64722 – SSLPassPhraseDialog builtin doesn't prompt for passphrase

Bug 64722 - SSLPassPhraseDialog builtin doesn't prompt for passphrase

Summary: SSLPassPhraseDialog builtin doesn't prompt for passphrase

Status:	RESOLVED INVALID

Alias:	None

Product:	Apache httpd-2
Classification:	Unclassified
Component:	mod_ssl (show other bugs)
Version:	2.4.34
Hardware:	PC Linux

Importance:	P2 normal (vote)
Target Milestone:	---
Assignee:	Apache HTTPD Bugs Mailing List

URL:
Keywords:

Depends on:
Blocks:

Reported:	2020-09-08 15:26 UTC by kvedenskii
Modified:	2020-09-08 16:22 UTC (History)
CC List:	0 users

Attachments
error log (1.47 KB, text/plain) 2020-09-08 15:28 UTC, kvedenskii	Details
View All Add an attachment (proposed patch, testcase, etc.)

Note You need to log in before you can comment on or make changes to this bug.

Description kvedenskii 2020-09-08 15:26:07 UTC

builtin program for SSLPassPhraseDialog doesn't prompt for password on apache start / restart via systemd, and apache fails to boot.
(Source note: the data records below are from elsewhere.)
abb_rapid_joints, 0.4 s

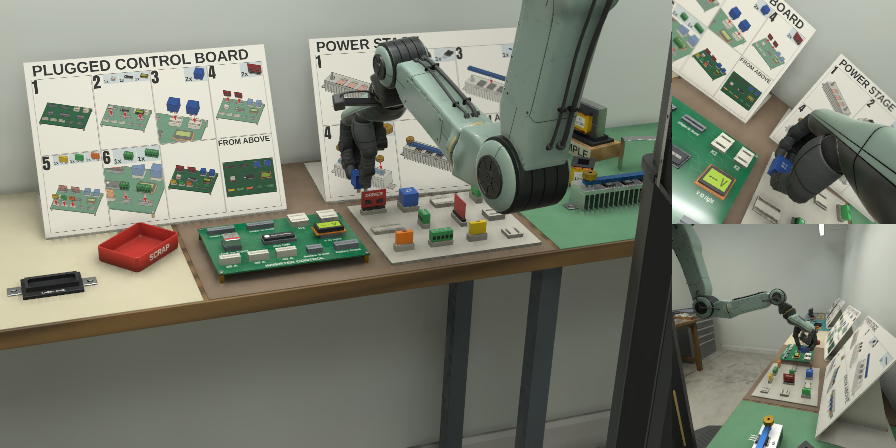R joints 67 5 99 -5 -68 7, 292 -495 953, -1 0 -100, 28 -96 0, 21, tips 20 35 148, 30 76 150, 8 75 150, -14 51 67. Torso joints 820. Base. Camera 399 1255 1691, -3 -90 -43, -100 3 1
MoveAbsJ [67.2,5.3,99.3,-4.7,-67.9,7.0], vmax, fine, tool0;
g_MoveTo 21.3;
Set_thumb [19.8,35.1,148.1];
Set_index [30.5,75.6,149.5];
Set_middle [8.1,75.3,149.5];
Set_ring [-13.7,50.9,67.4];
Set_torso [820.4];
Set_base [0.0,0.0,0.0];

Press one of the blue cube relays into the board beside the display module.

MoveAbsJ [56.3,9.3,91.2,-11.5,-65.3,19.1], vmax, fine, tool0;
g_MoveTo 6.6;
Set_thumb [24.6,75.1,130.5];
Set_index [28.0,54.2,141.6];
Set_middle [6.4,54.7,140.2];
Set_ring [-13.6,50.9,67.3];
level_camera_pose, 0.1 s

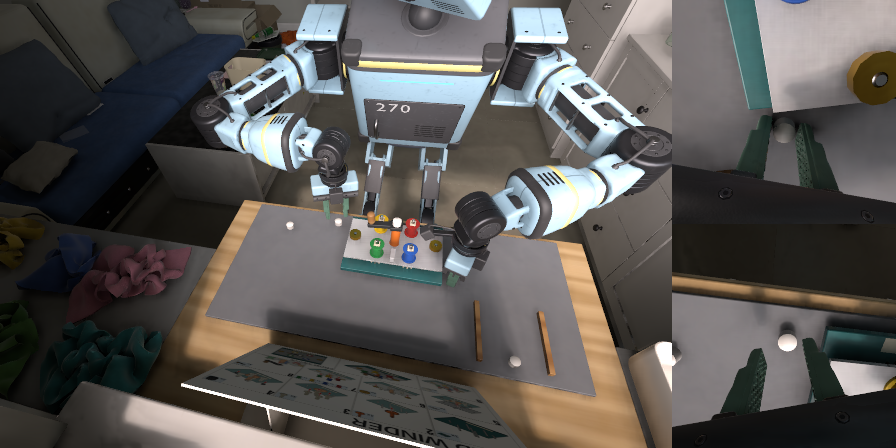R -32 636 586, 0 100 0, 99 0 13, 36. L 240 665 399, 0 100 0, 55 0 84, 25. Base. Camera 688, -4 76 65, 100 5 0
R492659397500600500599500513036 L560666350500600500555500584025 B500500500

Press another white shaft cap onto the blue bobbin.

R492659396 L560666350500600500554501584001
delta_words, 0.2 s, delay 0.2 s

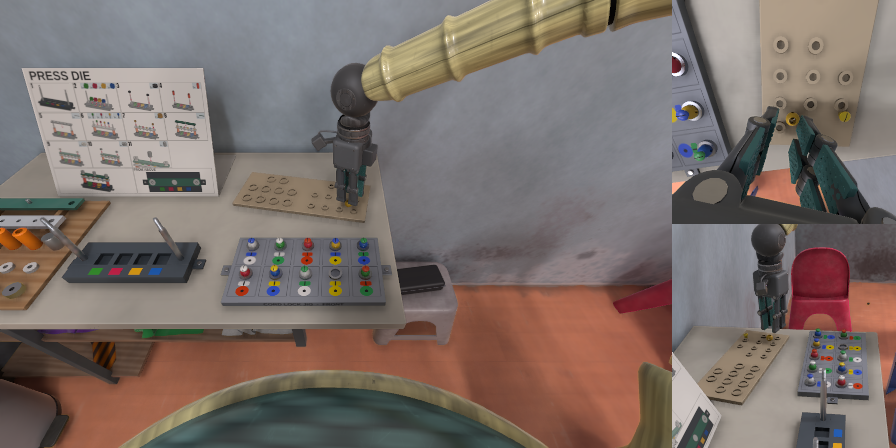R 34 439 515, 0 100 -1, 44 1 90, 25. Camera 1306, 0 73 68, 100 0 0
Changing certificate path and generating new ones doesn't make any difference.
When I switch to httpd-ssl-pass-dialog from mod_ssl package it prompts for passphrase and restarts just fine.

Distro:
Red Hat Enterprise Linux Server release 7.8 (Maipo)

=====
Apache:
Server version: Apache/2.4.34 (Red Hat)
Server built:   Mar 17 2020 09:34:59
Server's Module Magic Number: 20120211:79
Server loaded:  APR 1.4.8, APR-UTIL 1.5.2
Compiled using: APR 1.4.8, APR-UTIL 1.5.2
Architecture:   64-bit
Server MPM:     prefork
  threaded:     no
    forked:     yes (variable process count)
Server compiled with....
 -D APR_HAS_SENDFILE
 -D APR_HAS_MMAP
 -D APR_HAVE_IPV6 (IPv4-mapped addresses enabled)
 -D APR_USE_SYSVSEM_SERIALIZE
 -D APR_USE_PTHREAD_SERIALIZE
 -D SINGLE_LISTEN_UNSERIALIZED_ACCEPT
 -D APR_HAS_OTHER_CHILD
 -D AP_HAVE_RELIABLE_PIPED_LOGS
 -D DYNAMIC_MODULE_LIMIT=256
 -D HTTPD_ROOT="/opt/rh/httpd24/root/etc/httpd"
 -D SUEXEC_BIN="/opt/rh/httpd24/root/usr/sbin/suexec"
 -D DEFAULT_PIDLOG="run/httpd.pid"
 -D DEFAULT_SCOREBOARD="logs/apache_runtime_status"
 -D DEFAULT_ERRORLOG="logs/error_log"
 -D AP_TYPES_CONFIG_FILE="conf/mime.types"
 -D SERVER_CONFIG_FILE="conf/httpd.conf"

=====
Certificates generated with:
openssl genrsa -des3 -out server.key 2048
openssl req -new -key server.key -out server.csr
openssl x509 -req -days 365 -in server.csr -signkey server.key -out server.crt

=====
SSL configuration:
SSLEngine on
SSLCertificateFile "/root/tmp/server.crt"
SSLCertificateKeyFile "/root/tmp/server.key"
SSLProtocol all -TLSv1.1 -TLSv1 -SSLv2 -SSLv3
SSLCipherSuite HIGH:!aNULL:!MD5:!3DES
SSLHonorCipherOrder on

=====
Error log:
attached

Comment 1 kvedenskii 2020-09-08 15:28:13 UTC

Created attachment 37435 [details]
error log

Comment 2 Joe Orton 2020-09-08 16:22:05 UTC

(In reply to kvedenskii from comment #0)
> builtin program for SSLPassPhraseDialog doesn't prompt for password on
> apache start / restart via systemd, and apache fails to boot. Changing
> certificate path and generating new ones doesn't make any difference.
> When I switch to httpd-ssl-pass-dialog from mod_ssl package it prompts for
> passphrase and restarts just fine.

So use that?  The script is provided to prompt via systemd.  If you want to prompt from a tty when running httpd directly, that will work fine if you use builtin.  The httpd_tty_comm boolean may make a difference here.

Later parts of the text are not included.